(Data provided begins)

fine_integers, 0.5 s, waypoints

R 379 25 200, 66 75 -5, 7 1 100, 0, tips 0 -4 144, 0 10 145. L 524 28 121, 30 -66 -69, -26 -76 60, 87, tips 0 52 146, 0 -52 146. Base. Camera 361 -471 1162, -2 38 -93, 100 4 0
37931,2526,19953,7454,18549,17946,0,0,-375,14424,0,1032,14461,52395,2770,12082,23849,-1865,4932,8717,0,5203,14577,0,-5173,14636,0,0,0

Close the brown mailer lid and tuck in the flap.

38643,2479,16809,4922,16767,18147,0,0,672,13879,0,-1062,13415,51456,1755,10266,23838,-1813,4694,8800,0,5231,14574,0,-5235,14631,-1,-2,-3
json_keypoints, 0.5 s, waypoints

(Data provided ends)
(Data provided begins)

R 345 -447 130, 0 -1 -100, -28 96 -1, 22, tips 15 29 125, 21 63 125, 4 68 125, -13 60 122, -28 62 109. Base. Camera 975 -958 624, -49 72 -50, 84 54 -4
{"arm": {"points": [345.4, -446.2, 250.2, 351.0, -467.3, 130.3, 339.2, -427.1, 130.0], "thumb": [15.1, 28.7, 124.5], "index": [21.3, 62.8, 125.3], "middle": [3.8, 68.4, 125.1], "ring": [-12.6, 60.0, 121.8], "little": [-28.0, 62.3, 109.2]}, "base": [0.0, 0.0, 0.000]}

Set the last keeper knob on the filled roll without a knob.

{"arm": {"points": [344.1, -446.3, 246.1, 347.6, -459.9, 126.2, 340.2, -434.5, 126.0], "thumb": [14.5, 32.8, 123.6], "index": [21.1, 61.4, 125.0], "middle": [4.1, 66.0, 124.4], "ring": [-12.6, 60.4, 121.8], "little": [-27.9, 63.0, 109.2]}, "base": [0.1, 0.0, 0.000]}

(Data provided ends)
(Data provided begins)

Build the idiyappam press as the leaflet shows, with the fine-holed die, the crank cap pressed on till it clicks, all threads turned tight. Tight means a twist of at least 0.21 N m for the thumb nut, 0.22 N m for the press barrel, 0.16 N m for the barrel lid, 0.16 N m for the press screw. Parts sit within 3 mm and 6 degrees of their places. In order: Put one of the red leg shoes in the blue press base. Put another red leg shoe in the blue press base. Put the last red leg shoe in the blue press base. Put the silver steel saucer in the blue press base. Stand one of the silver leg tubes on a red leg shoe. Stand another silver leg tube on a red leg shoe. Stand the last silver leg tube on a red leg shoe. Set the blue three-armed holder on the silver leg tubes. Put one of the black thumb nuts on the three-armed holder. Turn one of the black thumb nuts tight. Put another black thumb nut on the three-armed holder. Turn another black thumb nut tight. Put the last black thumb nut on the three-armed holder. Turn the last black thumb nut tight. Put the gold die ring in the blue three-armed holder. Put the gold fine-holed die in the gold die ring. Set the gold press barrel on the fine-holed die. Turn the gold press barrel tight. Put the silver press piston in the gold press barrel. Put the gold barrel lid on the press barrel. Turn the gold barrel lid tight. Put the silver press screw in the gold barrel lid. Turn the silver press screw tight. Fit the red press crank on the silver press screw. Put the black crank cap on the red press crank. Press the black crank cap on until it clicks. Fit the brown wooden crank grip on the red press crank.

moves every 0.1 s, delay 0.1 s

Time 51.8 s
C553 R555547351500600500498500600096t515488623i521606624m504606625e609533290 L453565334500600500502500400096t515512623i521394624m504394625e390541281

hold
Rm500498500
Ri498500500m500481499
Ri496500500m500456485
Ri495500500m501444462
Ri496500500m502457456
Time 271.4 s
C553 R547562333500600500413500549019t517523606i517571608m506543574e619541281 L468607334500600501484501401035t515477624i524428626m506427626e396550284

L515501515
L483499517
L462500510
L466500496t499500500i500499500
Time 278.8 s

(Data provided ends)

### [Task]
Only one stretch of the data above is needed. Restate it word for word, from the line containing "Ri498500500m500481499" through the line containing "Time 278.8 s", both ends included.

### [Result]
Ri498500500m500481499
Ri496500500m500456485
Ri495500500m501444462
Ri496500500m502457456
Time 271.4 s
C553 R547562333500600500413500549019t517523606i517571608m506543574e619541281 L468607334500600501484501401035t515477624i524428626m506427626e396550284

L515501515
L483499517
L462500510
L466500496t499500500i500499500
Time 278.8 s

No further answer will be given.